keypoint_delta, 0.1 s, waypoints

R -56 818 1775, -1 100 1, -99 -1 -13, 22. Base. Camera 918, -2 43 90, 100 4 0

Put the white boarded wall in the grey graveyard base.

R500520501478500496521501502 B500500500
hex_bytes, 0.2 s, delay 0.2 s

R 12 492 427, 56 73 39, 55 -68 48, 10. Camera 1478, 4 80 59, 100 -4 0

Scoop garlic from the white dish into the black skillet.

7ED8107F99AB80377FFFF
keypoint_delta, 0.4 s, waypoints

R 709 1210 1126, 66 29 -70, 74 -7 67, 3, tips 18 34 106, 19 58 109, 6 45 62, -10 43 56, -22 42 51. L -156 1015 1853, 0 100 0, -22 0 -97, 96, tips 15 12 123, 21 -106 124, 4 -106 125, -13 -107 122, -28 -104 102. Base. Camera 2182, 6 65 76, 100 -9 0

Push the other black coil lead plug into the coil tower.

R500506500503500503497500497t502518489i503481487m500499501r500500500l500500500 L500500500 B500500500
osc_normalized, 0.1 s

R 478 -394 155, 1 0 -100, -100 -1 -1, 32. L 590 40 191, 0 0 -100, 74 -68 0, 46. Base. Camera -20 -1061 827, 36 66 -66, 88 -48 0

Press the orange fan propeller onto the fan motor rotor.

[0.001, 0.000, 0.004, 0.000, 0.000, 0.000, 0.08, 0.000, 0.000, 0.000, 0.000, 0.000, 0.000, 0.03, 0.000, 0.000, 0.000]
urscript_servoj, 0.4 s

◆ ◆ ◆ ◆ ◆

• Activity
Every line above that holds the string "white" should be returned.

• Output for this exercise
Put the white boarded wall in the grey graveyard base.
Scoop garlic from the white dish into the black skillet.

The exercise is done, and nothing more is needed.